Pour les kurdes, leur déception a été vite dépassée par d'autres déceptions, beaucoup plus amères, celles de beaucoup d'irakiens, toutes communautés confondues, de la plupart des peuples arabes et d'une bonne partie de l'opinion internationale. La plus amère de toutes ces déceptions vient du fait que:
- L'exécution était plutôt une sorte de vengeance et non pas un talion mérité. Paradoxalement sur une banderole brandie dans l'enceinte où l'échafaud a été érigé, on a bien lu le verset du Coran suivant "C'est dans le talion que vous aurez la préservation de la vie, O vous doués d'intelligence, ainsi atteindriez-vous la piété.(179, 2e Sourate "La Vache").
- Les bourreaux cagoulés ne se sont pas contentés de se taire ne serait-ce que par respect à la mort. Au contraire ils se sont livrés à une sorte d'euphorie en lançant des slogans qui dévoilaient ouvertement leur appartenance communautaire (en l'occurrence shiite).
- Le timing de la sentence a été choisi par les américains et leurs alliés irakiens, de telle sorte qu'il coïncide avec la grande fête du sacrifice, célébrée samedi par les sunnites et exceptionnellement le lendemain (dimanche) par les shiites. La provocation anti-sunnite était bien flagrante.
- Opter pour la pendaison et non pas pour la fusillade comme le réclamait vainement Saddam lui-même en considération de son grade militaire, c'est faire de lui un vulgaire condamné de droit commun, et non pas un prisonnier de guerre...
Ce qui est encore décevant à mes yeux, c'est qu'en plus de ce qui précède, la condamnation de Saddam a déjà été compromise dès la chute de Bagdad par les Yankees. Quand un peuple détrône lui-même son despote, ça légitime la vengeance de ce peuple même à la roumaine.
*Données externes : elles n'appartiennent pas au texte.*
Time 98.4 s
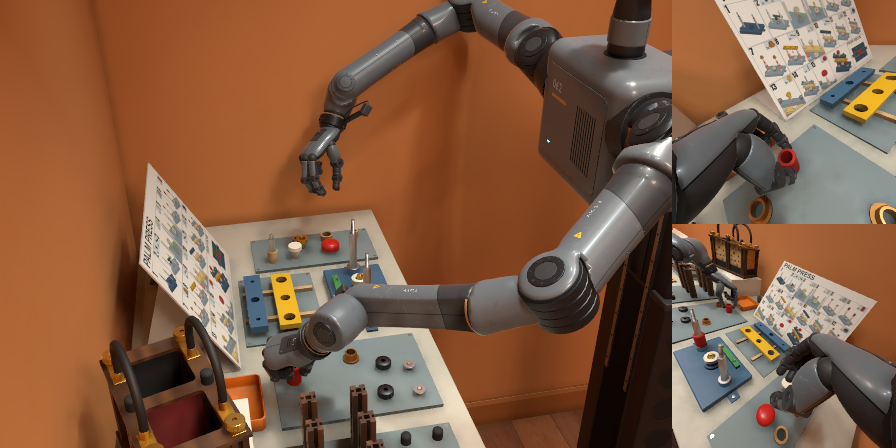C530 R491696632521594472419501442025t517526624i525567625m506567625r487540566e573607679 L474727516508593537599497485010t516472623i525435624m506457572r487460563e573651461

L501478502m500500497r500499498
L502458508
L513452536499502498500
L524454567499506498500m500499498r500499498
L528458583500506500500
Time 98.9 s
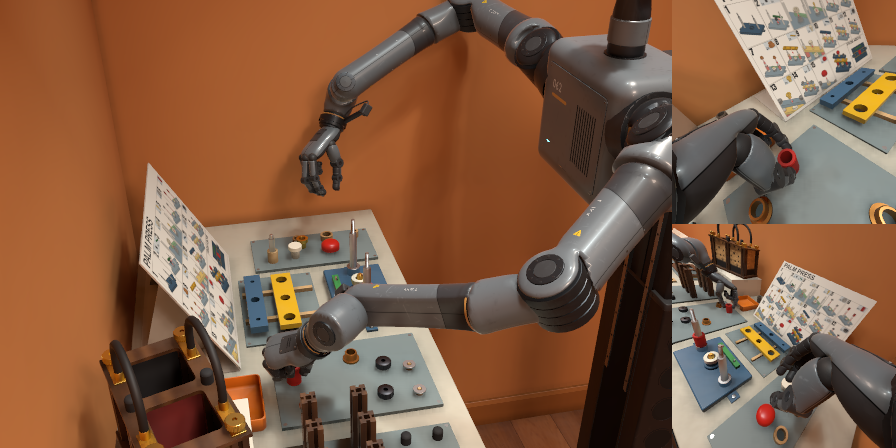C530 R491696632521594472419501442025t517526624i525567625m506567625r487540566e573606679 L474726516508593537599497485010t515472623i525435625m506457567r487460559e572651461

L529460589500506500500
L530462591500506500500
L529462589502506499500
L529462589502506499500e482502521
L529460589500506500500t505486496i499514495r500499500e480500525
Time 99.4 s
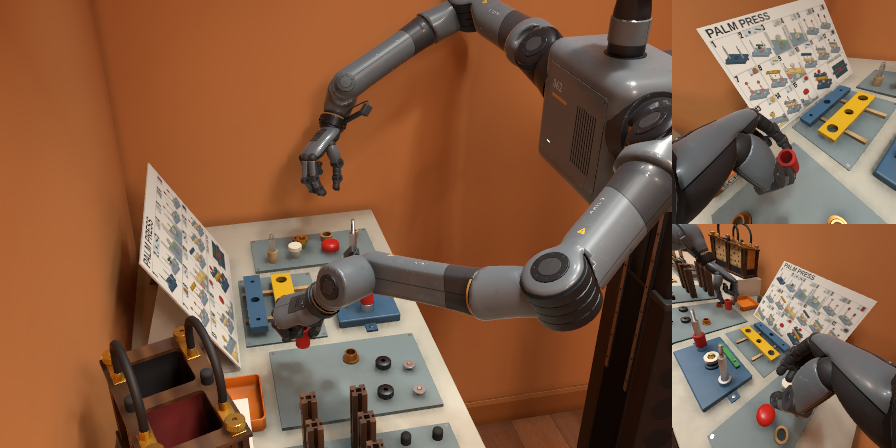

Mais à partir du moment qu'une force étrangère s'y immisce (pour ses propres intérêts), la vengeance d'une quelconque opposition opportuniste et collabo, ne peut qu'être taxée de bassesse voire de trahison.
L'exécution de Saddam a été le dernier événement lugubre de l'année 2006 ; j'aurais aimé qu'il soit autrement…
mais bon ! La vie continue...
Je souhaite, tout de même, une année 2007 positivement différente sur tous les plans, à tous mes amis et à tous mes visiteurs.